Весь этап прошла со мной Маруся Кацамай.
Марусю привезли в Кировоградскую тюрьму, когда вся тюрьма была, по существу, эвакуирована. Остался тот последний этап, который администрация, вероятно, не решалась полностью уничтожить. Маруся приехала с ребенком. Ребенка этого она родила в 36 лет. Косы у нее были длинные, толстенные, цвета льна - такого с желтизной, с золотом. Она очень высоко голову держала - косы оттягивали. И глаза ее были такой голубизны - как будто вы в небо глядели.
Я разговорилась с ней - и очень удивилась: деревенская женщина, а прекрасно знает Толстого, Достоевского... Полуграмотная женщина, а столько читала! А ее отношение, ее понимание, ее ум...
Когда ее привезли в Кировоградскую тюрьму, администрация не знала, что с ней делать. Она с ребенком - как ее взять? Был июль. Жара невыносимая. Ей велели подождать и оставили у ворот тюрьмы, без конвоя. И она сидела и ждала. А ребенка положила на колени, покачала, и он уснул. Тут тихонько окрылась дверь тюрьмы, и ребенка рывком схватили. И прежде чем она успела вскочить, этот ребенок был за запертой дверью у конвоира. И билась Маруся головой об эти железные ворота, билась часами. Женщина, которая родила первенца в 36 лет, это волчица. Мало сказать волчица - все доводы чица. Мало сказать волчица все доводы разума умирают. Я как-то начала утешать ее, что когда вернемся, я помогу ей найти ребенка. В то, что мы вернемся, я сама не верила - я слишком много видела, слишком много страшного было - не верила, но уверяла в этом Марусю. Говорила, что вернемся и я через город, через все учреждения найду ее ребенка. Ей так хотелось в это поверить! И она с таким чувством мне говорила: "Да у меня же сад, у меня же яблоки как два кулака, да я ж вам и мед, да я ж вам..."
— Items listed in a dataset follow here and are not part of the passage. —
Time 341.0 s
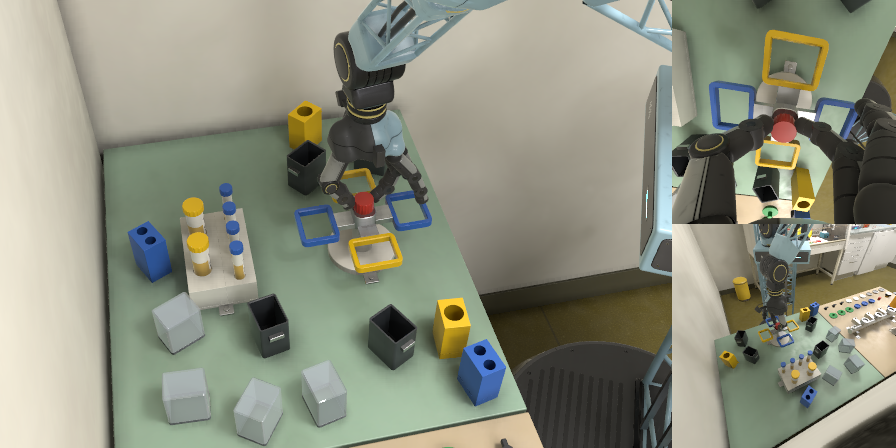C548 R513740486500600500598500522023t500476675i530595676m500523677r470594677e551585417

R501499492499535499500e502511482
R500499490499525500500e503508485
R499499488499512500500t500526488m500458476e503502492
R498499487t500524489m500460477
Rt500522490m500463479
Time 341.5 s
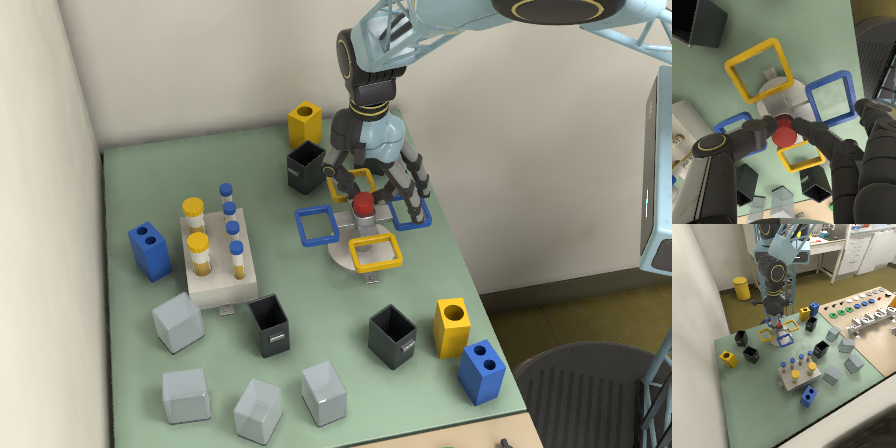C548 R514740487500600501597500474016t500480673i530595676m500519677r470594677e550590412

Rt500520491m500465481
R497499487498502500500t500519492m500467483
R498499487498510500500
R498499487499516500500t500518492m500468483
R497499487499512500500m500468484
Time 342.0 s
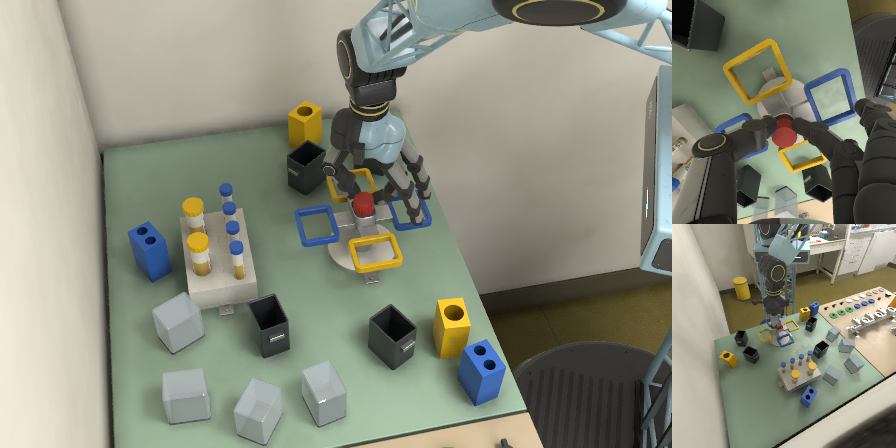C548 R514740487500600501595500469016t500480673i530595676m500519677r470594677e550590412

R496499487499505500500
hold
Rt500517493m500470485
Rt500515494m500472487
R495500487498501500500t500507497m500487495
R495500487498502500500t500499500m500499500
Весь этап она прошла. И умерла у меня на руках в Усть-Каменогорской тюрьме.
Поздно вечером нас привели в Александрию. Ночевали в колхозной конюшне, А утром, часов в пять, нас начали выводить и строить. У конвоя это занимало очень много времени - пока всех построят в колонну, пока выведут овчарок, пока установят свои пулеметы, пересчитают всех... Конечно, в этапе много было возможностей для побега, сколько угодно возможностей, но куда бежать, если немцы близко? Кто бы помог мне, еврейке? Никто не бежал из колонны. Позже было два случая побегов - уже из вагонов. Расстреляли тут же, на месте.